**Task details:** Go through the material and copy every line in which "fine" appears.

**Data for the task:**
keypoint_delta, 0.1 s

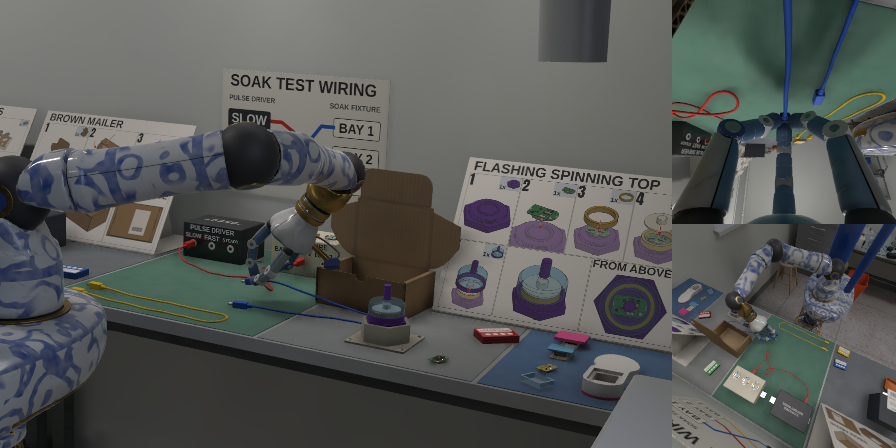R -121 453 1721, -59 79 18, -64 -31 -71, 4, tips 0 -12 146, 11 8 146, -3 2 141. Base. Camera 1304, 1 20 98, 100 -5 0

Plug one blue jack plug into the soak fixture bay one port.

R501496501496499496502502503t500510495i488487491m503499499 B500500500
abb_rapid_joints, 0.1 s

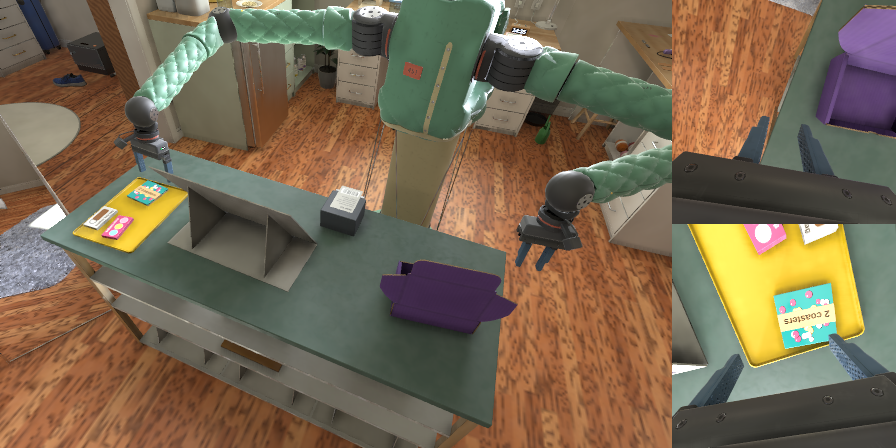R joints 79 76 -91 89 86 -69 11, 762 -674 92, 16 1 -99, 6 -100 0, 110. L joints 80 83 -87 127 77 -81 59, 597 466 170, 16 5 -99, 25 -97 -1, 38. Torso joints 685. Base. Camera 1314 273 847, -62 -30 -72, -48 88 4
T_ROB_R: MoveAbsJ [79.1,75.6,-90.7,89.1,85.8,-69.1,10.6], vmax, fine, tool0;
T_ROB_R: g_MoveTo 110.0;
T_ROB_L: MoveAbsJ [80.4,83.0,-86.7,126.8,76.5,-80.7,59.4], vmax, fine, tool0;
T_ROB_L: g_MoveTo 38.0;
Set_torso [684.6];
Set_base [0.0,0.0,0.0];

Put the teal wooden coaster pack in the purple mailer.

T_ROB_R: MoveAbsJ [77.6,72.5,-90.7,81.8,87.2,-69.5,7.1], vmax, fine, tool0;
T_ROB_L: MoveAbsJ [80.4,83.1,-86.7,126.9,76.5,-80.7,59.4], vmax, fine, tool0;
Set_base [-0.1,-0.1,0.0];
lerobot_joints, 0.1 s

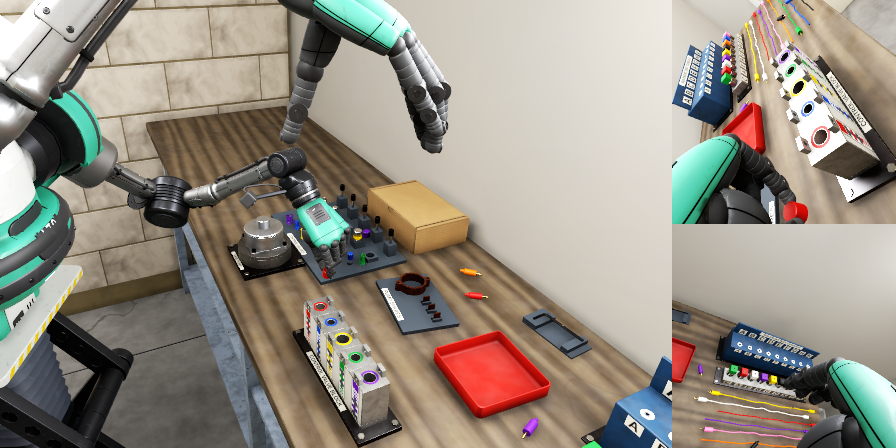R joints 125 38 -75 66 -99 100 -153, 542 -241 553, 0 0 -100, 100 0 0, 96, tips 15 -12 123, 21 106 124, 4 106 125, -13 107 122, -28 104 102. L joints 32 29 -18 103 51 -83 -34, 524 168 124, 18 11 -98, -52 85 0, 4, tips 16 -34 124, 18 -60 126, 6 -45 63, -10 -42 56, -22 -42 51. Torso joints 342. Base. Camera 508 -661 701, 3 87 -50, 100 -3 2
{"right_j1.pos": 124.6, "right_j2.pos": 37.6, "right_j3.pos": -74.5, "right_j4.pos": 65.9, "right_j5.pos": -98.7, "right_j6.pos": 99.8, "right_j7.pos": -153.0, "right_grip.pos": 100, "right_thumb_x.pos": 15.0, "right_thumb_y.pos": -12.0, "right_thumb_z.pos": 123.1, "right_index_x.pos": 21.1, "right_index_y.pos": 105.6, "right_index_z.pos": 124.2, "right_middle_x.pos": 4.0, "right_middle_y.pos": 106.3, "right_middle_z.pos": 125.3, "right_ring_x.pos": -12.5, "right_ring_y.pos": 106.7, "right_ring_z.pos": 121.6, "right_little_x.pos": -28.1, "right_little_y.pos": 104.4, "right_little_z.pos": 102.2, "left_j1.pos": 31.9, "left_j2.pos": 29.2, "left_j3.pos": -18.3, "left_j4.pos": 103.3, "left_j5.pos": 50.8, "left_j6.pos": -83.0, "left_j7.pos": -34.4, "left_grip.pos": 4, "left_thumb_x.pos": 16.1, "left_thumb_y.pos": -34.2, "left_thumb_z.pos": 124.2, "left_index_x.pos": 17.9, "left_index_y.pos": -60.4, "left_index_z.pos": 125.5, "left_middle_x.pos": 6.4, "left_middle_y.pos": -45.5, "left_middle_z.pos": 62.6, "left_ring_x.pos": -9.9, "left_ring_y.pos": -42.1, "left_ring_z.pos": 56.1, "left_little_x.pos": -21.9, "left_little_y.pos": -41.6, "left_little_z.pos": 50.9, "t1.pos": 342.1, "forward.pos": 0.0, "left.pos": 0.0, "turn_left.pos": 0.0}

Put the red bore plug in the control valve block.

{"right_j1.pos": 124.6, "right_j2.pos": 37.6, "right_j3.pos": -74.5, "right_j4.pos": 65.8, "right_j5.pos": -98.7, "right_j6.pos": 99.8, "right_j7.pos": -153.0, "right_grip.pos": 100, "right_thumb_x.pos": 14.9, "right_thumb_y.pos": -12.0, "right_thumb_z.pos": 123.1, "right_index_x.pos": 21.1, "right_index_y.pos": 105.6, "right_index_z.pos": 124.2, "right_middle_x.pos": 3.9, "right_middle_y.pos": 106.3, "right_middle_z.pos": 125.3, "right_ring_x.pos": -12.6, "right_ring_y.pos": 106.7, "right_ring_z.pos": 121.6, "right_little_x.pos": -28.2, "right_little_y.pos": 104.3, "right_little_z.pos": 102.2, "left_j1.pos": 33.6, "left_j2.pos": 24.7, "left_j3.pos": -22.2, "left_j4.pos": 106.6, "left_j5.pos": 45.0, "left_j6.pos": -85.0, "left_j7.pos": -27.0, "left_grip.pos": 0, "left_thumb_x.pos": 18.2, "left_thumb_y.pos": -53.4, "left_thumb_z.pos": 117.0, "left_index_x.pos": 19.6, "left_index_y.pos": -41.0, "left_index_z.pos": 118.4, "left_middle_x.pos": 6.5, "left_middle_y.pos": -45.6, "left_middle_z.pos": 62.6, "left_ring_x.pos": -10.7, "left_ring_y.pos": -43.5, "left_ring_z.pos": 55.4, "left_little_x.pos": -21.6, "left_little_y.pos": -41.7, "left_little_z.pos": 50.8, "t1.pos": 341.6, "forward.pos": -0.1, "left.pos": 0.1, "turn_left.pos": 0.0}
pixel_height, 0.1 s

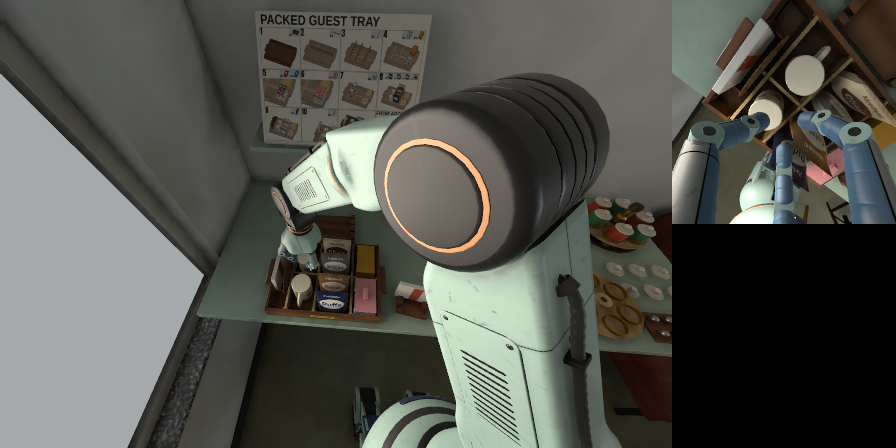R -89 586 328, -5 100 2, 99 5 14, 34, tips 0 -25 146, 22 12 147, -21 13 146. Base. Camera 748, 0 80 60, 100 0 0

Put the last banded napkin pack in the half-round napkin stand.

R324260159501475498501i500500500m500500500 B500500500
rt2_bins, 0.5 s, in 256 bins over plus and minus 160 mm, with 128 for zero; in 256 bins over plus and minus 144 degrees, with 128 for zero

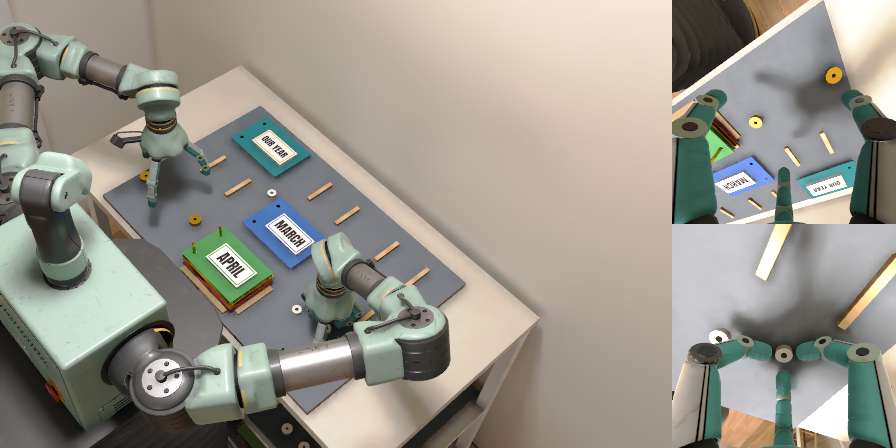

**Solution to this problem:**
T_ROB_R: MoveAbsJ [79.1,75.6,-90.7,89.1,85.8,-69.1,10.6], vmax, fine, tool0;
T_ROB_L: MoveAbsJ [80.4,83.0,-86.7,126.8,76.5,-80.7,59.4], vmax, fine, tool0;
T_ROB_R: MoveAbsJ [77.6,72.5,-90.7,81.8,87.2,-69.5,7.1], vmax, fine, tool0;
T_ROB_L: MoveAbsJ [80.4,83.1,-86.7,126.9,76.5,-80.7,59.4], vmax, fine, tool0;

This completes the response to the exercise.